Here's a shot of Jon Miller, shredding in the Colorado Backcountry. Photo courtesy Vince Van Bael.
Here’s a shot of Jon Miller, shredding in the Colorado Backcountry. Photo courtesy Vince Van Bael.

He wanted to do something about it so Jon started Backcountry United, a congregation focused on keeping the peace between motor-driven adventurers (mainly snowmobilers) and those who favor man-powered access to the backcountry.  With the hope of being able to influence a peaceful and respectful conversation amongst all backcountry users, he says his mission is simple, “It’s all about Respect, Stewardship, and Education.”
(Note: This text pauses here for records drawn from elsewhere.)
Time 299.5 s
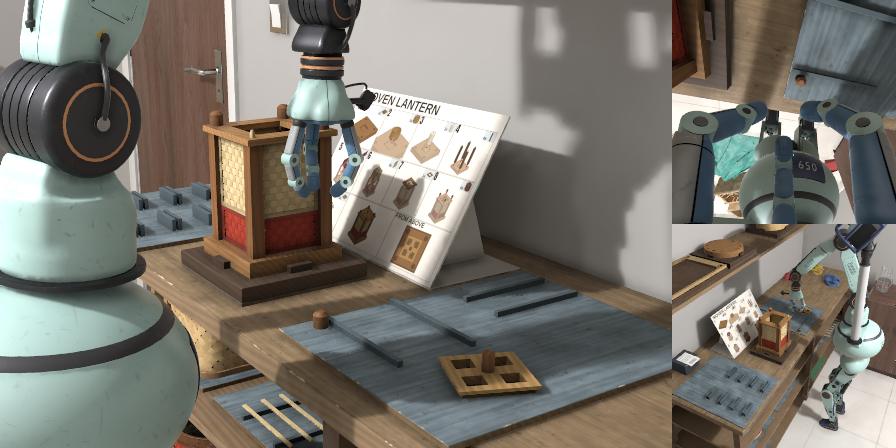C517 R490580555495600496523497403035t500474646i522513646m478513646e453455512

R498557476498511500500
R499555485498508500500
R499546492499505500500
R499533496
His Facebook page states it this way:
“Our hope is to build a bridge of understanding and respect for all who enjoy being in the backcountry—whether you prefer to go on foot, or by snowmobiles. In an effort to unite everyone, we must work on a few basic principles.
Stewardship: in other words, respecting nature and taking care of it for future generations. If we don’t, it will all continue to be closed down.
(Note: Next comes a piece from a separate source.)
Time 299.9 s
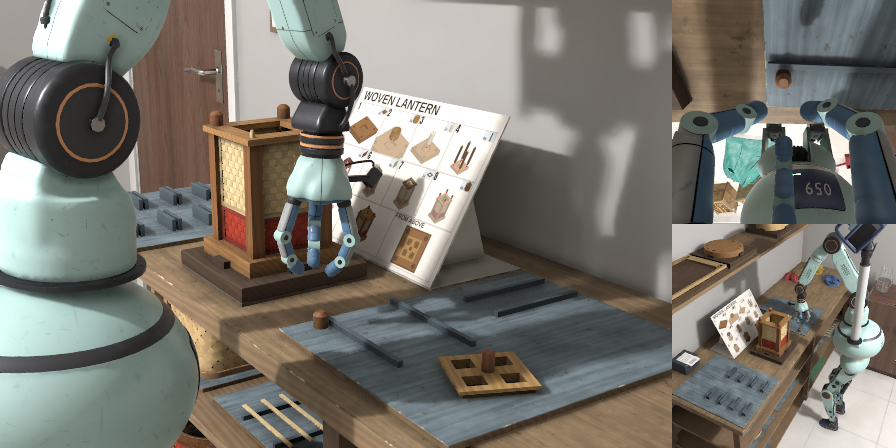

Education: to share information for avalanche awareness, route-finding, survival, rescue, and even riding techniques and skills.
Respect: basically do unto others in the backcountry, look out for one another, take care of one another, and respect the activities of one another.
We are skiers, snowboarders, snow-shoers, cross-country skiers, hikers, mountain bikers, outdoorsman AND we ride motorized vehicles. Our intentions are pure, and that is to keep everyone safe, and keep the backcountry open for use for generations to come.
We humbly ask all of our friends who pursue outdoor adventures to like, share, support, and contribute to the conversation that we hope to push forward with this page.”

If you want to know more, log on to Facebook and like the Backcountry United page.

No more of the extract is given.